I was 22 and I worked in a gas station for $9.26 an hour. I was basically the person the manager relied on because her assistant manager could NOT be relied on. For the last two years I basically did the assistant’s job because she was freaking LAZY. I covered ALL the call outs, did ALL the grunt work and hazmat work, I stayed late, etc etc. I hauled some serious a$$ because I wanted the assistant manager job as soon as the current one got sacked.

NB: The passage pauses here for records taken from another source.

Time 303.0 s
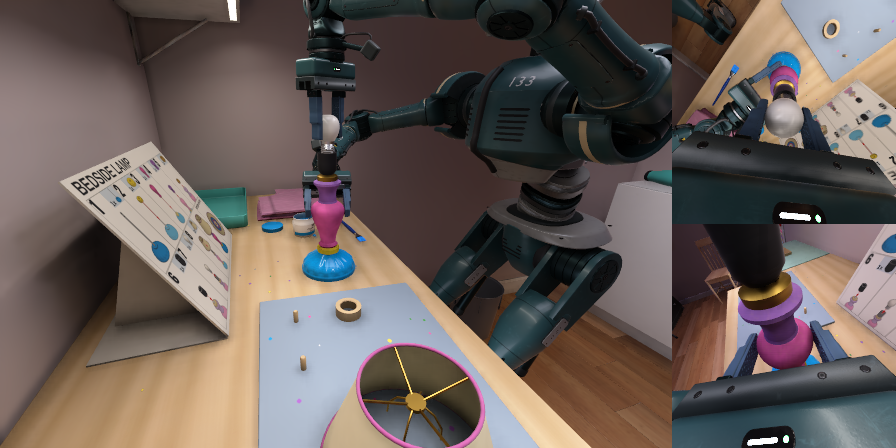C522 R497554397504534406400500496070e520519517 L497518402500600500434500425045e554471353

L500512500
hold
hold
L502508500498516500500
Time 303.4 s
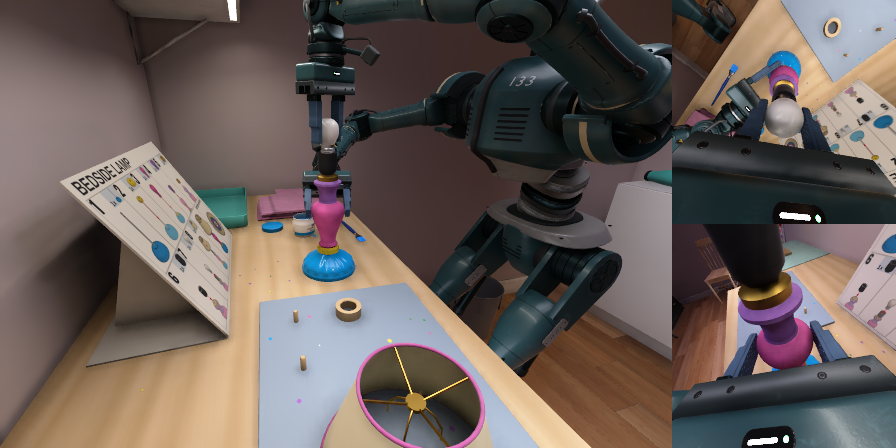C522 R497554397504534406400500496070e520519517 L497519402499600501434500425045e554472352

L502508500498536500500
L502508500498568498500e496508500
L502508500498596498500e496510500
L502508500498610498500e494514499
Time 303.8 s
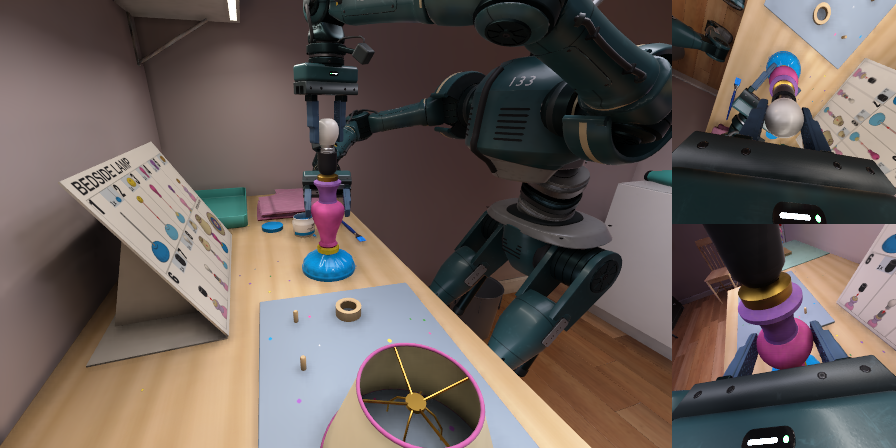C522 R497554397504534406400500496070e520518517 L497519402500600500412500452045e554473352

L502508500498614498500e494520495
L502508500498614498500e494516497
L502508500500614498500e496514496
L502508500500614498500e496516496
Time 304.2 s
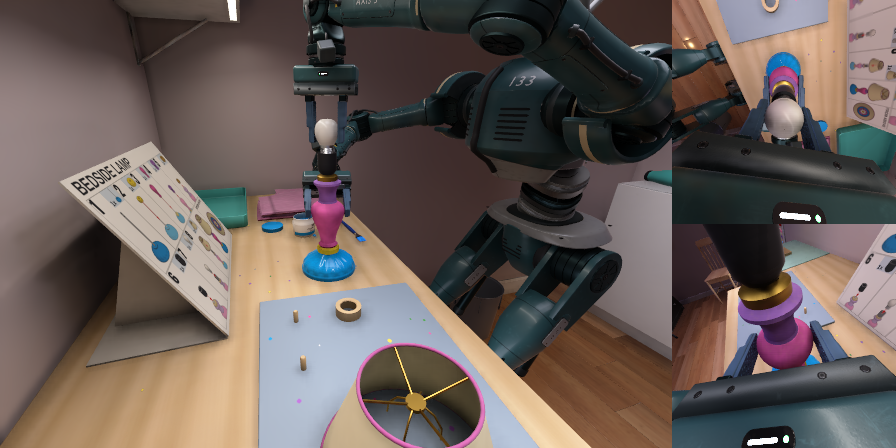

She FINALLY got fired. I was shoo in for that job and everyone in the store expected me to get it too. But go figure the manager decided to give the job to an employee from another location. This other person’s manager had sold her like the cure for cancer to MY manager because she was trying to get rid of her anyway she could. When I asked why she got the job instead of me, the reply was that she was older and truly passionate about her job. (She was 23, I was 22.) So finally, this girl was transferred into our store, and she was WAY WAY worse than the assistant manager who preceded her. Not only did she not do any of her work she barely justified her presence in the building assuming she showed up at all.

I decided I was done. After the fourth time this girl called out in her first two weeks at our location, I got the phone call can I come in and cover her shift? I told the manager that was a brazen NO. (Others had covered for her before.) the manager was not used to hearing the word no from me, and needless to say she was aghast.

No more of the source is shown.